Tras estar 13 años preso en la Unidad 9 de La Plata, el 23 de mayo de 2008 Barreda recibió el beneficio de prisión domiciliaria por su buena conducta. Vivió con su novia Berta, en un departamento de dos ambientes ubicado en el barrio de Belgrano, en la Ciudad Autónoma de Buenos Aires.

En una entrevista con Canal 9, Barreda narró que si la situación que vivió se volvía a dar de la misma manera, él hubiese procedido como lo hizo. En la nota estuvo muy distendido y cómodo, contó chistes y denominó como irreal todo lo que él vivió.

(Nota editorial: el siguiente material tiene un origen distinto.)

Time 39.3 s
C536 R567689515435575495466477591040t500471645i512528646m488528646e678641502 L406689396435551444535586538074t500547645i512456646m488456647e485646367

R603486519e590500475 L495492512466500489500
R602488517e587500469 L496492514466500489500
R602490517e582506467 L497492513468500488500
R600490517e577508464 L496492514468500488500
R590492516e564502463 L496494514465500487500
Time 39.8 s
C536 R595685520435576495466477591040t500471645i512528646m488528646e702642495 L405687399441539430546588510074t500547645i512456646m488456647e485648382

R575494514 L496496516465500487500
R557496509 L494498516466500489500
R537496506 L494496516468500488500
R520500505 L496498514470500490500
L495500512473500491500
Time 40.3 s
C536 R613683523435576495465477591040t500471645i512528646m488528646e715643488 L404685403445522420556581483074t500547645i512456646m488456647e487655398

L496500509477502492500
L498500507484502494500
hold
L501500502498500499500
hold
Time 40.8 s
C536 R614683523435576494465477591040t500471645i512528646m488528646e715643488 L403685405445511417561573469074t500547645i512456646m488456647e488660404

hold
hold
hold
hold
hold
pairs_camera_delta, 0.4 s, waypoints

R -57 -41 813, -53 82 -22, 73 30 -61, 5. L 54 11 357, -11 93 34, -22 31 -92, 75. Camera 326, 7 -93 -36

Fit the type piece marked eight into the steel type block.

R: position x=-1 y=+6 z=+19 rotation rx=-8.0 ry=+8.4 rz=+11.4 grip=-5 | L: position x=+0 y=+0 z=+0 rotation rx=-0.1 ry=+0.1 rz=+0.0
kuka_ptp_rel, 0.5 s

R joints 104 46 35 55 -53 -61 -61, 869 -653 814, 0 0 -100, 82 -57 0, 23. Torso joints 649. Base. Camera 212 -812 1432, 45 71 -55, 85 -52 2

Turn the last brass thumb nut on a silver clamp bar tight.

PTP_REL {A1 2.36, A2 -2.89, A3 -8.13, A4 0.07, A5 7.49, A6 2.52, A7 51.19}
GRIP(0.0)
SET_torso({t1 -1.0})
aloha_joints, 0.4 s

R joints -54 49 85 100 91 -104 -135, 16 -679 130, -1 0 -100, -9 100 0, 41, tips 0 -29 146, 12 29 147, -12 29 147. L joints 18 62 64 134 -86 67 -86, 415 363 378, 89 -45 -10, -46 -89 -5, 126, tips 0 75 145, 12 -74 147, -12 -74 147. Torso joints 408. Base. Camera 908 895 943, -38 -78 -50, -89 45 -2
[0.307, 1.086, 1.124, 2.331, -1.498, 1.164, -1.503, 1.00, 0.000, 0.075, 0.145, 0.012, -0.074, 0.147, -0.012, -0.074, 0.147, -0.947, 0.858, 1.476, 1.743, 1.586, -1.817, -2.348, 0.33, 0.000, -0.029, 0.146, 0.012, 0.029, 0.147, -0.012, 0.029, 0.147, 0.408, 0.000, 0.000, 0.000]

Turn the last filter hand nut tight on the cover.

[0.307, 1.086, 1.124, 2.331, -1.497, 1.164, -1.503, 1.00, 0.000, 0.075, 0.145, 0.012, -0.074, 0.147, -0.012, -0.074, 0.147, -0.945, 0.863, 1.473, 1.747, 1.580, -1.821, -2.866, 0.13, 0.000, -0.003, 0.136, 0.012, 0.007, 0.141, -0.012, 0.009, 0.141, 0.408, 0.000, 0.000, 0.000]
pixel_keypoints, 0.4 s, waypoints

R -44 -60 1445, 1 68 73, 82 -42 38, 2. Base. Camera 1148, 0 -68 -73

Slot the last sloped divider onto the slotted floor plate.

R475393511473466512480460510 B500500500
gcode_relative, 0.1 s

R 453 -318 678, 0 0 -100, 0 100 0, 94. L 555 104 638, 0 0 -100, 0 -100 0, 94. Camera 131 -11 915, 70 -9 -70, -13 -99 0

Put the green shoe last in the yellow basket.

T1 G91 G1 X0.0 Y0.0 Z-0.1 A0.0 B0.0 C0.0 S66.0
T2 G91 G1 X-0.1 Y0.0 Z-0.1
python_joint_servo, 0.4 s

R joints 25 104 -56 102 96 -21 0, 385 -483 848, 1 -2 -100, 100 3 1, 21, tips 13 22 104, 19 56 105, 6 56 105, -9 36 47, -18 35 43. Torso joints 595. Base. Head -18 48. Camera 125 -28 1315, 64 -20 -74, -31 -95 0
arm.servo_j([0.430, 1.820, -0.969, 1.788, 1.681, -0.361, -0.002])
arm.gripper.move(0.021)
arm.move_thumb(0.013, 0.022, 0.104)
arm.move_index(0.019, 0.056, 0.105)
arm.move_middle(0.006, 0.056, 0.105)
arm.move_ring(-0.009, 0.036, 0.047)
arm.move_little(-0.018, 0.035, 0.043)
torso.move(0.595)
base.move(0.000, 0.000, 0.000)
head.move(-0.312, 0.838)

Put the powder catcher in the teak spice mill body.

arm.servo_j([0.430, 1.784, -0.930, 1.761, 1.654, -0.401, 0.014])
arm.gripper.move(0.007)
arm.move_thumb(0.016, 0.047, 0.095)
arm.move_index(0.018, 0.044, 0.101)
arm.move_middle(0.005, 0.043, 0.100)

Cuando le concedieron la libertad condicional, comenzó a salir a todos los lugares posibles. Ahí se vio reflejado cuál había sido la cobertura de los medios durante su caso. Convirtieron a Barreda en una especie de “ícono”. Si bien hubo personas que no olvidaban lo que había hecho, varias lo celebraban y aplaudían.

Tras salir de la cárcel Barreda se encontró con Berta André, su nueva pareja. Crédito: Amino Apps

La violencia vuelve a hacerse presente en sus últimos años

En el año 2014, regresó a prisión por orden del juez Rubén Dalto. Este consideró que era peligroso para Berta que siguieran conviviendo juntos, debido a la violencia verbal y psicológica que ella sufrió por parte de su novio.

Pasó los últimos años de su vida deambulando por diferentes hospitales y geriátricos. Falleció el 25 de mayo de 2020, en un geriátrico de José C. Paz, a causa de un paro cardiorrespiratorio. Lo enterraron en el cementerio de esa localidad y en su tumba figura un epitafio: “arrepentido de mis pecados cometidos”.